Oh What a Paradise It Seems is John Cheever’s final novel — a slender, fable-like work published by Knopf in early 1982, just months before his death from cancer in June of that year. At barely 100 pages, it is more a novella than a novel, and its brevity gives it a compressed, valedictory quality that reads differently in light of Cheever’s terminal diagnosis.

The Novel

The story follows Lemuel Sears, an elderly businessman who becomes obsessed with saving Beasley’s Pond, a beautiful skating pond near his home that is being used as an illegal dump by the local Mafia. The environmental crusade is interwoven with Sears’s late-life romantic and sexual adventures — he has an affair with a younger woman, then a brief homosexual encounter — and with Cheever’s characteristic meditations on the beauty and transience of the natural world.

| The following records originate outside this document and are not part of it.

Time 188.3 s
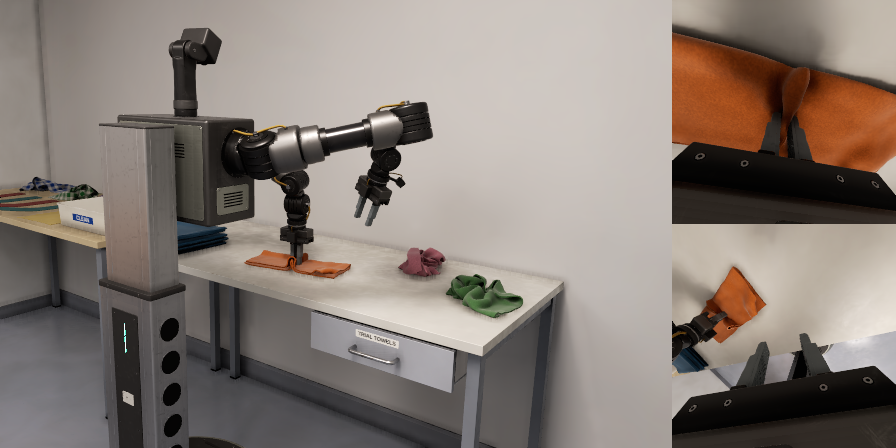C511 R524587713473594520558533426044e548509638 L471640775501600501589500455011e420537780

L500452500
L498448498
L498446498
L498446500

The novel’s tone is valedictory without being sentimental. Cheever wrote it knowing he was dying, and the book has the quality of a final statement — a last attempt to capture the world’s beauty before it disappears. The prose is luminous, even ecstatic, reaching for a kind of transcendence that Cheever’s earlier, more social fiction rarely attempted.

Reviews were respectful but measured, and some critics felt the book was too slight to stand as a major novel. In retrospect, it is best understood not as a conventional novel but as a lyric meditation — Cheever’s prose poem on aging, desire, and the natural world, written with the urgency of a man who knew his time was short.

First Edition Identification

Publisher: Alfred A. Knopf, New York Publication date: 1982 Pages: Approximately 100 pages Copyright page: “First Edition” per Knopf convention

Signed Copy Market Values

  • Signed first edition, fine/fine: $300–$800
  • Inscribed copies: $400–$1,200
  • Unsigned first edition, fine/fine: $50–$150

Cheever was already ill when the book was published, and his ability to sign copies was limited by his declining health. Signed copies from this period carry the additional weight of being among the last items Cheever signed. The narrow window between publication and death (approximately five months) makes signed copies of this title somewhat scarcer than its moderate price might suggest.

Collecting Significance

Oh What a Paradise It Seems is a natural companion to Falconer and The Stories — the final panel in a late-career triptych that represents Cheever at his most artistically ambitious. Its brevity and its valedictory quality give it a particular emotional resonance for collectors who know the circumstances of its composition. For a Cheever collection, it serves as both a completing title and a poignant endpoint.